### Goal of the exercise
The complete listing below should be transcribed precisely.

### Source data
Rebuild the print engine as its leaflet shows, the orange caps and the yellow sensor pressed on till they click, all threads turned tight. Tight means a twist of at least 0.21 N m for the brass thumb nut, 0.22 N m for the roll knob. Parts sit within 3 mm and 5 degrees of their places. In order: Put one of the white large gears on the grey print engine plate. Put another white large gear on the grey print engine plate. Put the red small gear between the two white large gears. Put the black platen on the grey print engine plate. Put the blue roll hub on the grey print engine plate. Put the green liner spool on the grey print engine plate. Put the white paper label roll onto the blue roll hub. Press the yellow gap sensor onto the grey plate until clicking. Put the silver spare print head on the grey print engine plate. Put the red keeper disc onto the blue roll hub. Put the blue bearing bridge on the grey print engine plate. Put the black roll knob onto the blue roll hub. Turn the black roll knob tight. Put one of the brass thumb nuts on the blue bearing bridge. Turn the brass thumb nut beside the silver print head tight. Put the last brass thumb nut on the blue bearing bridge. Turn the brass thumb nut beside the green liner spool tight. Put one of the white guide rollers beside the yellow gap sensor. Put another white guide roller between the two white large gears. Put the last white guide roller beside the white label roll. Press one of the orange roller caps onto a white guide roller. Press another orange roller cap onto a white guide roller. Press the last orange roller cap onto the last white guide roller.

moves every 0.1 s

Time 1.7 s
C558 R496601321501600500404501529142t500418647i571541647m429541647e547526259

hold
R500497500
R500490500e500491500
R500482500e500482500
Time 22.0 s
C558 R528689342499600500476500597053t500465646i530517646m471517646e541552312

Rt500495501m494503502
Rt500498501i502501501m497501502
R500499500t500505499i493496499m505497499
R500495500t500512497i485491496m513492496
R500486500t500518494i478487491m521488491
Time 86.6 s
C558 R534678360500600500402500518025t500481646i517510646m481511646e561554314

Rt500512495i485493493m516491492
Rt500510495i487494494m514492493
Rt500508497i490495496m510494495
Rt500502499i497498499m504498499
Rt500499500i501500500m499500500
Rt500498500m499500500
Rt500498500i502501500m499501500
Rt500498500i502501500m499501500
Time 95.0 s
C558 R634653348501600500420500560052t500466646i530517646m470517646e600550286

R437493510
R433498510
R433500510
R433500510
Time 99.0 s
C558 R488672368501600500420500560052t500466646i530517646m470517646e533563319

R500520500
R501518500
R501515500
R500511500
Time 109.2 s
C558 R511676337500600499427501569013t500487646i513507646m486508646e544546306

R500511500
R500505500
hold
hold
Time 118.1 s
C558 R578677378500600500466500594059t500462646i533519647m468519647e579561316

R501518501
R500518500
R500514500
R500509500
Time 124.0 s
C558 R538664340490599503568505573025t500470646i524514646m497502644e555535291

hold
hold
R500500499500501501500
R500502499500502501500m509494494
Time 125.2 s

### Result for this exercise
Rebuild the print engine as its leaflet shows, the orange caps and the yellow sensor pressed on till they click, all threads turned tight. Tight means a twist of at least 0.21 N m for the brass thumb nut, 0.22 N m for the roll knob. Parts sit within 3 mm and 5 degrees of their places. In order: Put one of the white large gears on the grey print engine plate. Put another white large gear on the grey print engine plate. Put the red small gear between the two white large gears. Put the black platen on the grey print engine plate. Put the blue roll hub on the grey print engine plate. Put the green liner spool on the grey print engine plate. Put the white paper label roll onto the blue roll hub. Press the yellow gap sensor onto the grey plate until clicking. Put the silver spare print head on the grey print engine plate. Put the red keeper disc onto the blue roll hub. Put the blue bearing bridge on the grey print engine plate. Put the black roll knob onto the blue roll hub. Turn the black roll knob tight. Put one of the brass thumb nuts on the blue bearing bridge. Turn the brass thumb nut beside the silver print head tight. Put the last brass thumb nut on the blue bearing bridge. Turn the brass thumb nut beside the green liner spool tight. Put one of the white guide rollers beside the yellow gap sensor. Put another white guide roller between the two white large gears. Put the last white guide roller beside the white label roll. Press one of the orange roller caps onto a white guide roller. Press another orange roller cap onto a white guide roller. Press the last orange roller cap onto the last white guide roller.

moves every 0.1 s

Time 1.7 s
C558 R496601321501600500404501529142t500418647i571541647m429541647e547526259

hold
R500497500
R500490500e500491500
R500482500e500482500
Time 22.0 s
C558 R528689342499600500476500597053t500465646i530517646m471517646e541552312

Rt500495501m494503502
Rt500498501i502501501m497501502
R500499500t500505499i493496499m505497499
R500495500t500512497i485491496m513492496
R500486500t500518494i478487491m521488491
Time 86.6 s
C558 R534678360500600500402500518025t500481646i517510646m481511646e561554314

Rt500512495i485493493m516491492
Rt500510495i487494494m514492493
Rt500508497i490495496m510494495
Rt500502499i497498499m504498499
Rt500499500i501500500m499500500
Rt500498500m499500500
Rt500498500i502501500m499501500
Rt500498500i502501500m499501500
Time 95.0 s
C558 R634653348501600500420500560052t500466646i530517646m470517646e600550286

R437493510
R433498510
R433500510
R433500510
Time 99.0 s
C558 R488672368501600500420500560052t500466646i530517646m470517646e533563319

R500520500
R501518500
R501515500
R500511500
Time 109.2 s
C558 R511676337500600499427501569013t500487646i513507646m486508646e544546306

R500511500
R500505500
hold
hold
Time 118.1 s
C558 R578677378500600500466500594059t500462646i533519647m468519647e579561316

R501518501
R500518500
R500514500
R500509500
Time 124.0 s
C558 R538664340490599503568505573025t500470646i524514646m497502644e555535291

hold
hold
R500500499500501501500
R500502499500502501500m509494494
Time 125.2 s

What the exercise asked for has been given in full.